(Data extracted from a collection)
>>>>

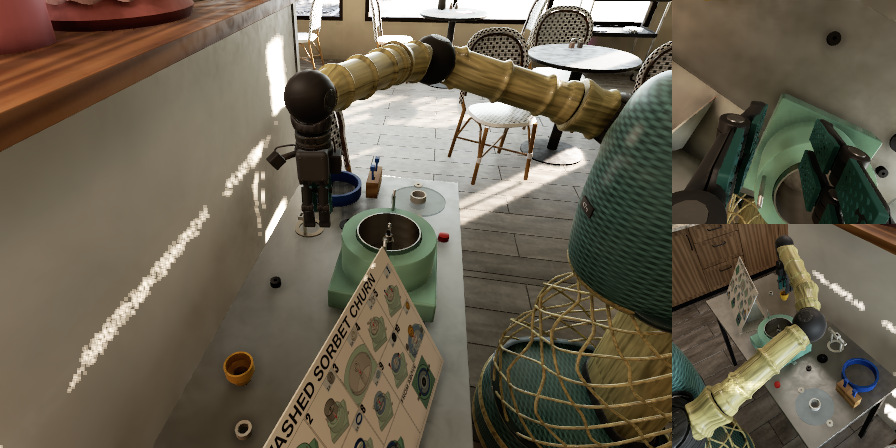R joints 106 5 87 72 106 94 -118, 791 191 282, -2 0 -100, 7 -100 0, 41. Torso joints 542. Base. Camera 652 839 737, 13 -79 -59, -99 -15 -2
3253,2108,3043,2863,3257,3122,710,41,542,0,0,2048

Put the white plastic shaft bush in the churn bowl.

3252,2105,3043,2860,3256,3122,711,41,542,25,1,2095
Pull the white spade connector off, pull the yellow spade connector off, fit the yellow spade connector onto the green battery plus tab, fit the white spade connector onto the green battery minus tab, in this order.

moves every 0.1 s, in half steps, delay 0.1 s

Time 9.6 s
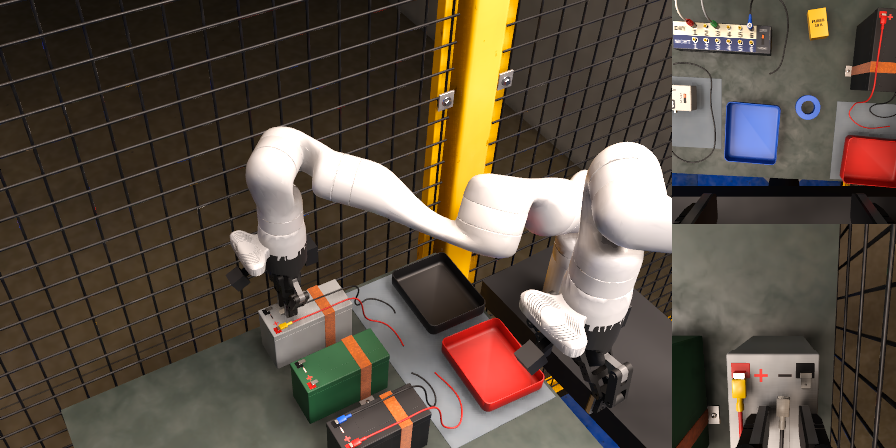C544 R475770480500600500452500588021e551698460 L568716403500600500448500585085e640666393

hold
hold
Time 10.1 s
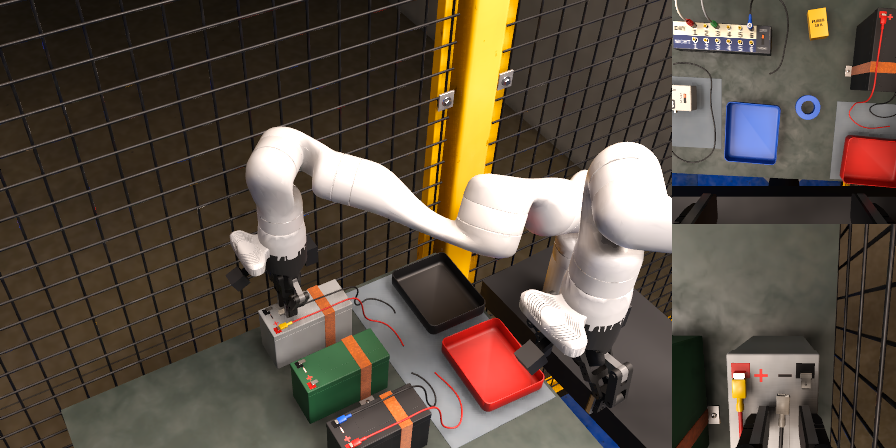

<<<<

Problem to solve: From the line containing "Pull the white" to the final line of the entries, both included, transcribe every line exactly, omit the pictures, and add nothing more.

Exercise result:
Pull the white spade connector off, pull the yellow spade connector off, fit the yellow spade connector onto the green battery plus tab, fit the white spade connector onto the green battery minus tab, in this order.

moves every 0.1 s, in half steps, delay 0.1 s

Time 9.6 s
C544 R475770480500600500452500588021e551698460 L568716403500600500448500585085e640666393

hold
hold
Time 10.1 s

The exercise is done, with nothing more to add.